O ministro Celso de Mello ainda vai analisar o que disseram todos os personagens citados na acusação de Sergio Moro e as provas. Por enquanto, os depoimentos prestados pouco avançaram no sentido de revelar evidências concretas de que o presidente cometeu crimes. Braço direito do ex-ministro da Justiça e pivô da demissão dele, o ex-diretor da PF Maurício Valeixo, exonerado por Bolsonaro, apresentou uma versão favorável ao presidente ao dizer que desconhecia qualquer tentativa direta de interferência na PF. As pressões do presidente eram dirigidas diretamente ao ex-ministro da Justiça.

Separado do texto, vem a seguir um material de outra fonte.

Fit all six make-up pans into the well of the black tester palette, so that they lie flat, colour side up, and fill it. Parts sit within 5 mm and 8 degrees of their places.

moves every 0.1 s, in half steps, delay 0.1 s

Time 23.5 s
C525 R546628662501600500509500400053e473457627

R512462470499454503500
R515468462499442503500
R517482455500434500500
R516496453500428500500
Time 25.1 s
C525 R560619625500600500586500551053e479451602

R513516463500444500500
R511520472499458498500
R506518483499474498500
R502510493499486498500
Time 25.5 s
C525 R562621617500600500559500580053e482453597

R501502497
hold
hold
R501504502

Os generais Augusto Heleno, Braga Netto e Luiz Eduardo Ramos também não revelaram nada que pudesse comprometer o Bolsonaro. Indagados pontualmente sobre as suspeitas, Ramos disse que não se recordava se o presidente havia ameaçado demitir Moro. Heleno não se lembrou se Bolsonaro pediu acesso aos relatórios de inteligência da PF. E Braga Netto também se esqueceu dos detalhes da conversa que teve com o ex-ministro da Justiça sobre as mudanças na polícia — um surto de amnésia.

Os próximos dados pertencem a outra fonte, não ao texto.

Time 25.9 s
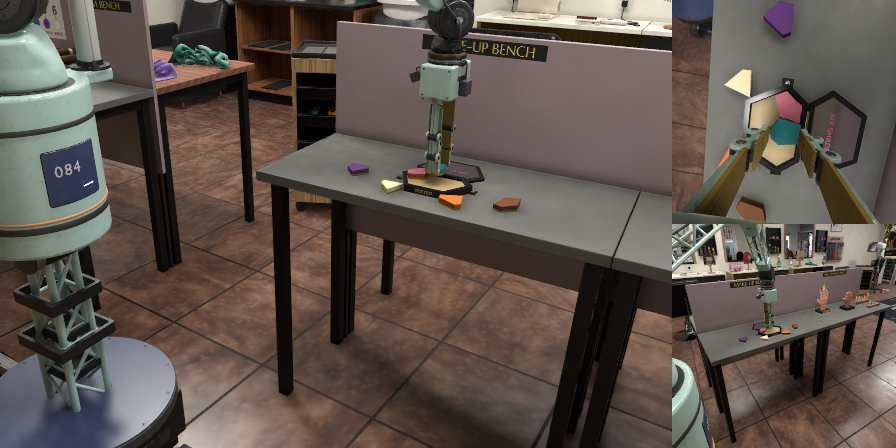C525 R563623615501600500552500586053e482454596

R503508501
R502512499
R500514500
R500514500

Ao deixar o governo, o ex-juiz da Lava-Jato não acusou diretamente o presidente de ter praticado algum crime. Mas fez graves imputações. Moro explicou que se demitiu por não aceitar interferências políticas na Polícia Federal. Citou principalmente a pressão do presidente para trocar o superintendente da PF no Rio de Janeiro — o que, afinal, se concretizou na semana retrasada. Bolsonaro, segundo o ex-ministro da Justiça, também queria ter acesso a relatórios de inteligência do órgão, indagava sobre apurações que tinham aliados políticos como alvo e cobrava resultados da investigação do atentado que sofreu durante a campanha. O presidente exonerou o diretor-geral Maurício Valeixo sem avisar Sergio Moro, que, em protesto, se demitiu. O procurador-geral da República, Augusto Aras, pediu a abertura do inquérito para investigar eventuais crimes que podem ter sido praticados por Bolsonaro ou pelo ex-ministro.

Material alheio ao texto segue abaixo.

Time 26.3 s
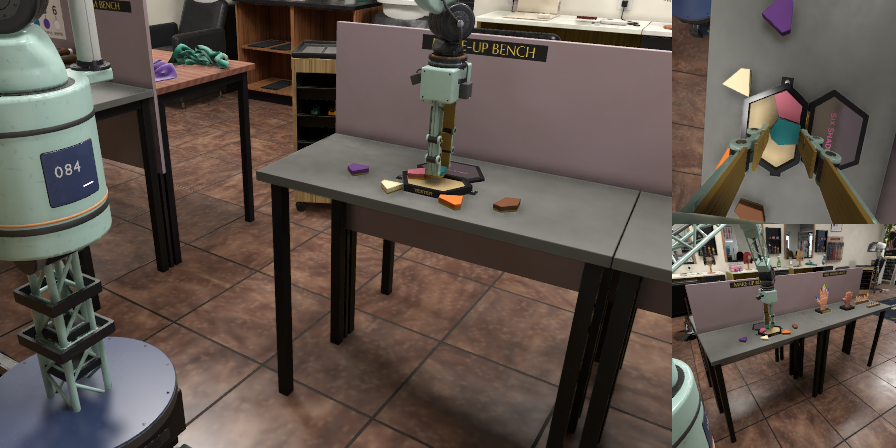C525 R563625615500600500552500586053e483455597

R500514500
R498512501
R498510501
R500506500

Esta é a segunda quarentena que o ministro Celso de Mello impõe a si mesmo na última década. Na primeira, em 2013, passou um tempo isolado preparando o voto que, no julgamento do mensalão, admitiria uma nova rodada de recursos para os condenados no caso, como o ex-colega de pensão José Dirceu. Na época, desabafava todas as noites com um amigo a brutal pressão que estava sofrendo da opinião pública para que indeferisse o pedido dos mensaleiros, o que não aconteceu. Às vésperas da aposentadoria, o decano continua sendo a voz mais potente do Supremo em defesa das liberdades individuais. Tornou-se também um contundente crítico do governo. Ele já afirmou que o presidente minimiza perigosamente a importância da Constituição. Em uma de suas notórias decisões, chegou a advertir que “ninguém, absolutamente ninguém, tem legitimidade para transgredir e vilipendiar a Constituição”. Nem precisou explicar a quem estava se dirigindo.